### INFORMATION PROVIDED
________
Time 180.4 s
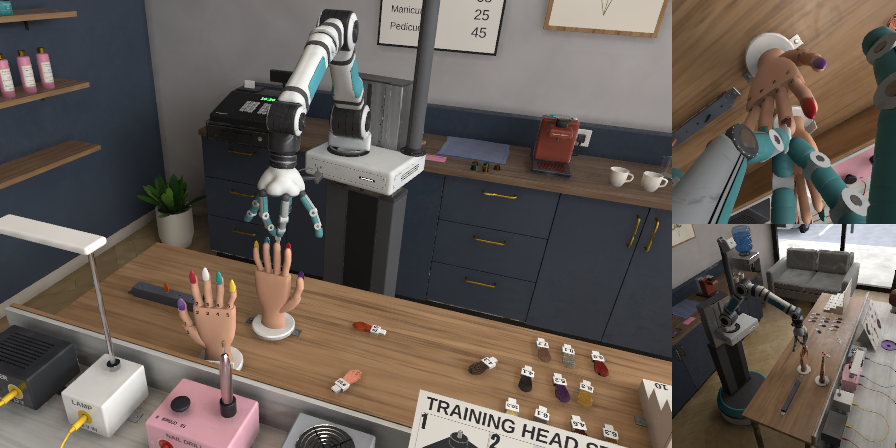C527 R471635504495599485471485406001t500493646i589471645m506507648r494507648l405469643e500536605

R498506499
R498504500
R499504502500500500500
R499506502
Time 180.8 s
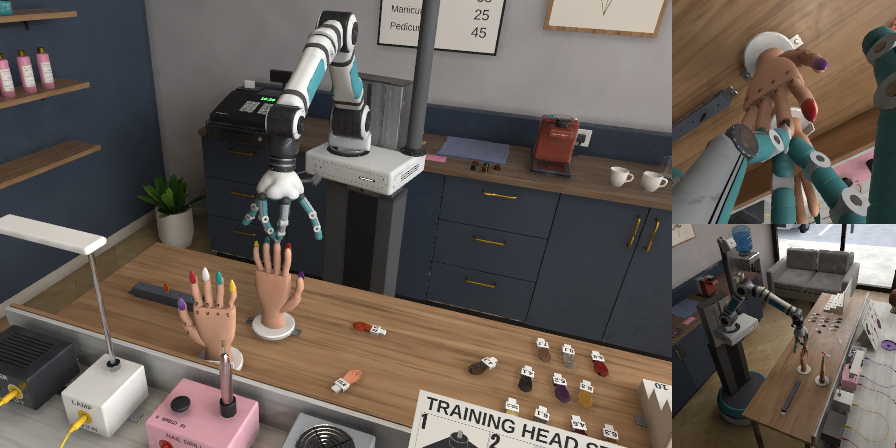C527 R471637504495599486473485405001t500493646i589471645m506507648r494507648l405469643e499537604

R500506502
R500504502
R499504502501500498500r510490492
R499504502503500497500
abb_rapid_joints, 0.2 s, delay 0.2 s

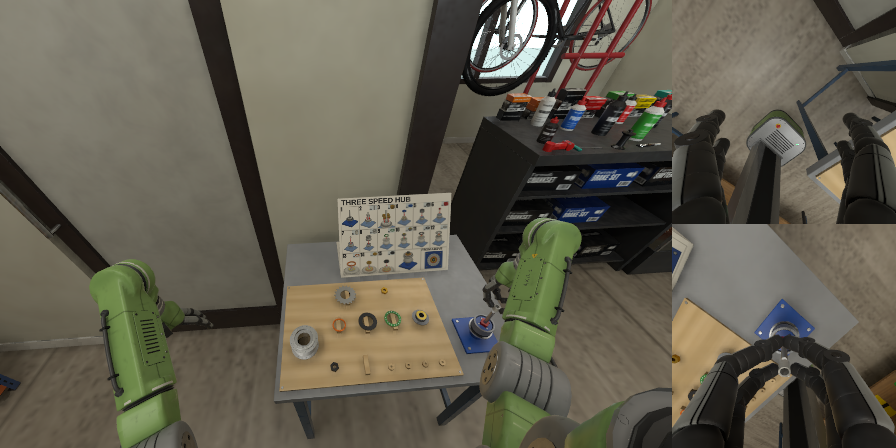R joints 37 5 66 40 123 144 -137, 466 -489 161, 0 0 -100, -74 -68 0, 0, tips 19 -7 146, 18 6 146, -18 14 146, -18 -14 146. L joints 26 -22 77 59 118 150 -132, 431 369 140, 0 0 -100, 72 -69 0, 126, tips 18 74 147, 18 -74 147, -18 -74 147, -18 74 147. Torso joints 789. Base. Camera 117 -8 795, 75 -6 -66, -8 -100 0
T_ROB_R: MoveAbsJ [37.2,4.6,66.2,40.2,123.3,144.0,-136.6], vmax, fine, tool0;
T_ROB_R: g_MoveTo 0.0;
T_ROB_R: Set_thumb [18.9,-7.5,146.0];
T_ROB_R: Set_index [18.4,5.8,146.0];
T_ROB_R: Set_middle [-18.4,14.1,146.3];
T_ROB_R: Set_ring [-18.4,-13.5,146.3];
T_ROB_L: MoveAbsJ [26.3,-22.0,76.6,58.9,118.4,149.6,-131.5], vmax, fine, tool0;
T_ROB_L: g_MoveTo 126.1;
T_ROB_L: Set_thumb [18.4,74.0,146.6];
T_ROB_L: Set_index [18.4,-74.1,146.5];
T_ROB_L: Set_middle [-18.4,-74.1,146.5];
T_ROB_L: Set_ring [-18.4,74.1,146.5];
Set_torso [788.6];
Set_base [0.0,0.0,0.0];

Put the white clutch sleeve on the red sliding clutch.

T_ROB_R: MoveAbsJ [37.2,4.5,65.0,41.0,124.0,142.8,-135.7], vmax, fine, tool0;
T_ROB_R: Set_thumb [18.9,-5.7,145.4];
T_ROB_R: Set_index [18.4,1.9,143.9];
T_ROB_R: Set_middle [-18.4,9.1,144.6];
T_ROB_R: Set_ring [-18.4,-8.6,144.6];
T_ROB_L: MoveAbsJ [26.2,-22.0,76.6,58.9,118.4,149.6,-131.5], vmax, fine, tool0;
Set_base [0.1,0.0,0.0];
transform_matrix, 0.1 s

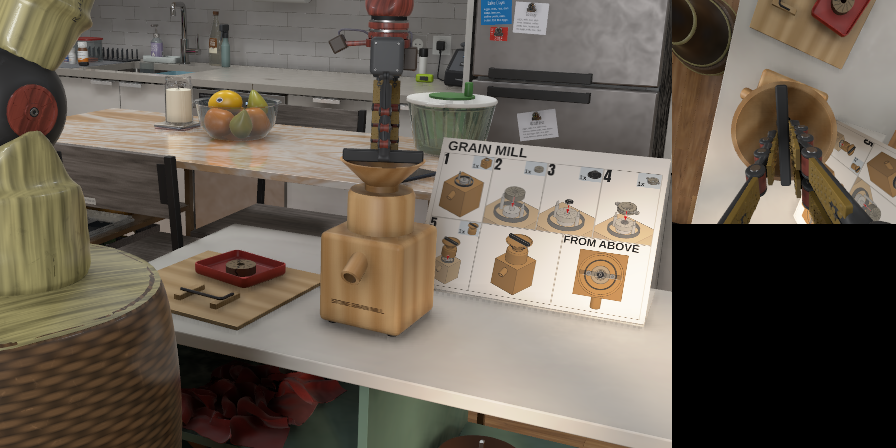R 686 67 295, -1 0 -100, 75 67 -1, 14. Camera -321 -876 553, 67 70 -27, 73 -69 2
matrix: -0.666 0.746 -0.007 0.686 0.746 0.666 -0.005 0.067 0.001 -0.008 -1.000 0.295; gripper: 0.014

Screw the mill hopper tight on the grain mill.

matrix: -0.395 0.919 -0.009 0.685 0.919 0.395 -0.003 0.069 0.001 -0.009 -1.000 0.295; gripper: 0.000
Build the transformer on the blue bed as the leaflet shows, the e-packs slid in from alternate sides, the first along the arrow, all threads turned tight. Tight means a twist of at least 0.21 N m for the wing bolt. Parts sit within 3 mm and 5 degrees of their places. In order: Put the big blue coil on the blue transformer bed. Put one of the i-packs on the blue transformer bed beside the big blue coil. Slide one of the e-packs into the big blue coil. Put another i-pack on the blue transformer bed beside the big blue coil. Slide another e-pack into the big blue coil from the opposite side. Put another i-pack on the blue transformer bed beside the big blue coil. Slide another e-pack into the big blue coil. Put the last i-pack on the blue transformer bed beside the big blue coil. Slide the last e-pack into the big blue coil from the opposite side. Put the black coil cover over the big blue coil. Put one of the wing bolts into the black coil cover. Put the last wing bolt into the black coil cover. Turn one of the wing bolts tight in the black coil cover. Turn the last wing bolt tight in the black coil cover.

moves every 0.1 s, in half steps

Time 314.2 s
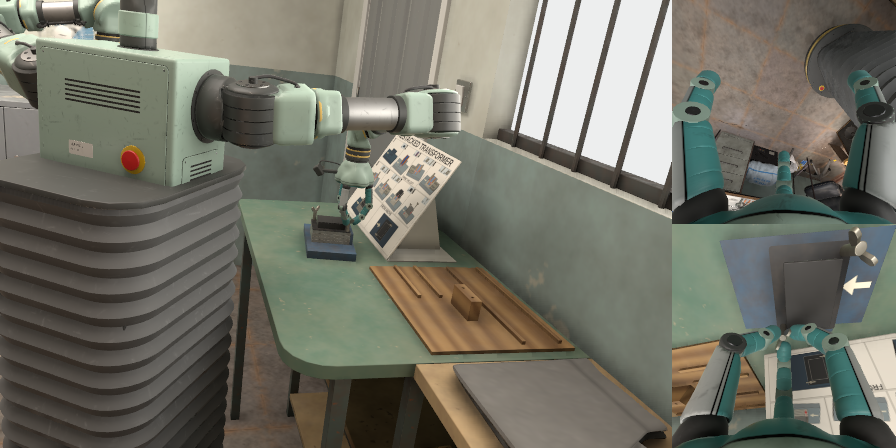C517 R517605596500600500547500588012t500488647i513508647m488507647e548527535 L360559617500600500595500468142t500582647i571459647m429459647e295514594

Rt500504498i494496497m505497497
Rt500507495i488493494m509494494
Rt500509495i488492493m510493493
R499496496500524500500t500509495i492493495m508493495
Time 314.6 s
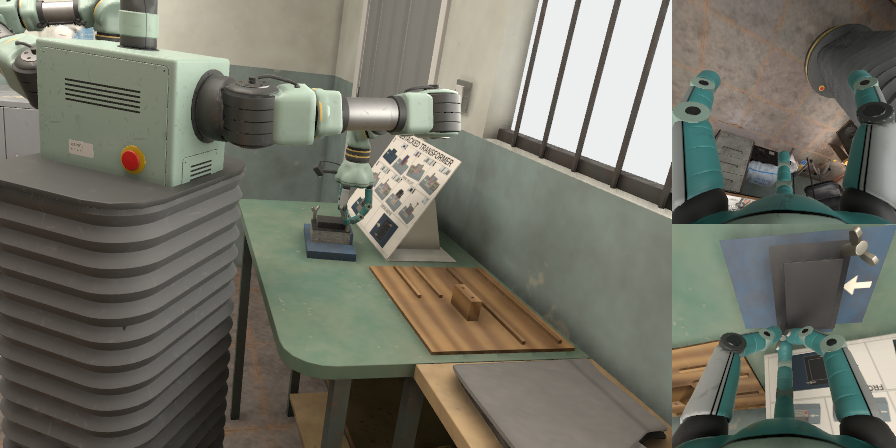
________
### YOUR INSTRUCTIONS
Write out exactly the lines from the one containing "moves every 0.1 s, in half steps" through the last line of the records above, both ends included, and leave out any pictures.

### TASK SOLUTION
moves every 0.1 s, in half steps

Time 314.2 s
C517 R517605596500600500547500588012t500488647i513508647m488507647e548527535 L360559617500600500595500468142t500582647i571459647m429459647e295514594

Rt500504498i494496497m505497497
Rt500507495i488493494m509494494
Rt500509495i488492493m510493493
R499496496500524500500t500509495i492493495m508493495
Time 314.6 s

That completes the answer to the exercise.